The Sequence Opinion #815: The End of RLHF? The Rise of Verifiable Rewards
The raise of RLVR. Inside one of the most influential techniques in modern frontier models.
Welcome to this edition of TheSequence! Today, we are exploring a massive architectural shift in how artificial intelligence models are trained, moving away from human bottlenecks and toward autonomous, verifiable reasoning.
Here is a full breakdown of the transition to what many are calling one of the most influential post-training techniques in frontier AI models.
The Ceiling of RLHF
A few years ago, we witnessed the transition to AI-powered software. Instead of humans explicitly writing instructions, we started defining goals and letting backpropagation find the optimal program within the continuous weight space of a neural network. It was a radical shift that completely transformed the software landscape.
However, the standard training pipeline for Large Language Models (LLMs) has recently hit a conceptual ceiling. The prevailing method—pretraining on massive internet corpora followed by Reinforcement Learning from Human Feedback (RLHF)—produces fast, intuitive pattern matchers. These models act as “System 1” thinkers that associate inputs with statistically likely outputs. Unfortunately, they lack the capacity to pause, deliberate, and engage in “System 2” deep reasoning.

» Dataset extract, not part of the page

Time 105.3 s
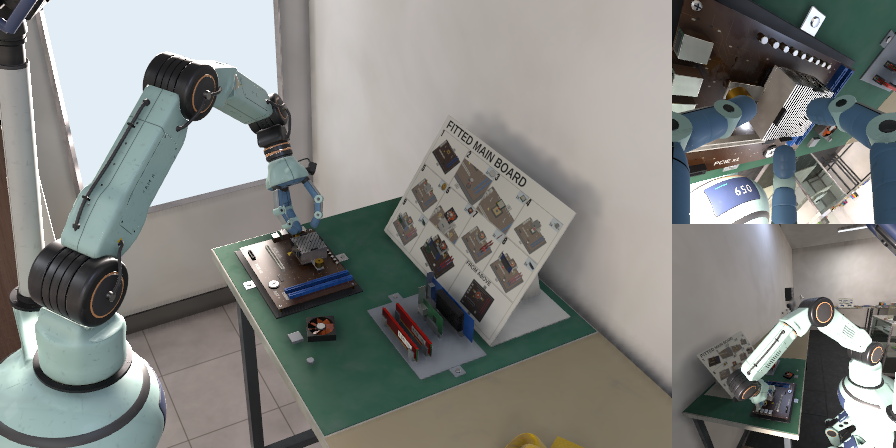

The core issue is that RLHF is bottlenecked by humans. Human preference is a remarkably noisy proxy for absolute truth; raters are expensive, slow, and frequently disagree. If a model generates a brilliant but unorthodox mathematical proof, human labelers might reject it simply because they do not understand it. Ultimately, RLHF scales only as fast as human bodies can work, meaning it fundamentally does not scale.